I had a no heat call tonight that turned out to be a soot up. Buderus G115WS/3 with a Riello. It had been cleaned by someone last month and now was caked with Nice (if soot can be nice) soft soot.

After cleaning I checked pump pressure which was at 150 and I adjusted it to 185(spec) it had a 75-60A which I replaced with a 55-60A. I also set the air band and head position to spec for starters.

MFR

Buderus

model

G115WS/3

Burner

Riello

nozzle

55-60A

Pump Pres

185

Head, static plate

1

Firing Rate

= 0.75

Draft Breach

Draft OF

0.03

Tstack

612

O2

5.2

CO

99

CO AF

= 132

EFF

79

ExAir

31

CO2

11.8

AT

53

Net Stack

559

Comment

yellow spot

I had to push the head forward to "1" to get the CO to drop (spec is 2)

The CO readings are dropping, and are Post Soot up so I feel they will continue to drop.

I pulled yellow spot on every smoke test I did, that and the High net stack temps tells me high excess air yet, Excess air is a little low for what I usually end up with at a final reading. O2 and CO2 are reasonable.

The head is clean and when I had the door open I pulled the gun and really cleaned the tube and especially the venturi area with a brush and rag. So I don't think there is an impingement issue.

I don't get yellow on the smoke test very often and the few times I have it was confirmed with high excess air. but not the case here.

Ill be back to check Combustion and smoke on Tuesday.

Educate me! Happy Saint Patrick's Day

Comments

  • EBEBRATT-Ed
    EBEBRATT-Ed Member Posts: 20,100

    Probably some residual soot could be messing with the readings. It may calm down when you go back

    Big Ed_4
  • HydronicMike
    HydronicMike Member Posts: 331

    Is the OF draft .03 negative? Should be slightly positive.
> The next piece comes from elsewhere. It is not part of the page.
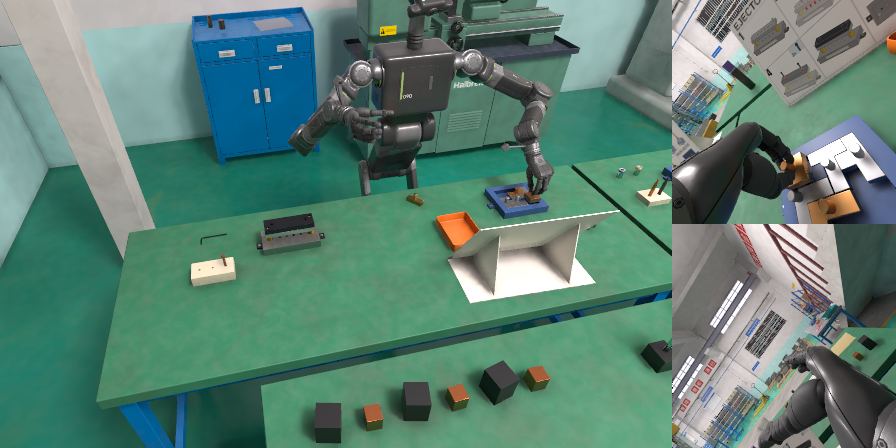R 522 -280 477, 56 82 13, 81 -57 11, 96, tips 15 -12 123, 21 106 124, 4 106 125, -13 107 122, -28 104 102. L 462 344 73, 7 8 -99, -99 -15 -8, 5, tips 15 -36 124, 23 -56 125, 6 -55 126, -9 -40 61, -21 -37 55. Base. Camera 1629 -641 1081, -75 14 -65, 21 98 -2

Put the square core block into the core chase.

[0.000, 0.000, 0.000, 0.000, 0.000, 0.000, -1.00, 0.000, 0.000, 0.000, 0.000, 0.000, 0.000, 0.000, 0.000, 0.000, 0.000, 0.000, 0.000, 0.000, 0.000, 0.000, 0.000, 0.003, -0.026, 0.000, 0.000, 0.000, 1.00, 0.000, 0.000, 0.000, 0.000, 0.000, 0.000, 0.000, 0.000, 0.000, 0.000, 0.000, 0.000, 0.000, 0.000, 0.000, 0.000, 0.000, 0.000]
What was it at the breech?
    High stack could also be from high draft.

    When you go back I’d put the head position back to where it was and recheck combustion.
    Also CO numbers at light off, at steady state-rising, falling, stable, and at shut down.

    Robert_H
  • EdTheHeaterMan
    EdTheHeaterMan Member Posts: 12,069

    I asked that question here about 30 years ago.

    I think the answer is still the same:

    TOO MUCH AIR. Your flame is too lean. the residual soot that was not vacuumed out completely is making you have a #2 or higher smoke test from an otherwise clean flame. After a week, go back and reduce the air mixture. (probably from the #2 setting back to #1 setting) and see if you get a zero smoke with no yellow spot. That yellow spot is unburned oil vapor that is getting blown out by the excess air

    Edward Young Retired

    After you make that expensive repair and you still have the same problem, What will you check next?

    mattmia2Robert_H
  • SuperTech
    SuperTech Member Posts: 2,657

    I agree that it is yellow from too much air. On that particular boiler with a Riello burner I am usually able to obtain a true zero smoke in the range of 12.5-13.5% CO2. Make sure to set the draft so it's slightly positive over fire, +.01-.03".

  • Robert_H
    Robert_H Member Posts: 297

    that draft reading is positive that's why I didn't put a minus sign in front of it.

    Also, correction I moved the head to position 3 not position one.

  • Robert_H
    Robert_H Member Posts: 297

    I read the post last night when I got home and have it bookmarked!

    "That yellow spot is unburned oil vapor that is getting blown out by the excess air" that is a perfect explanation.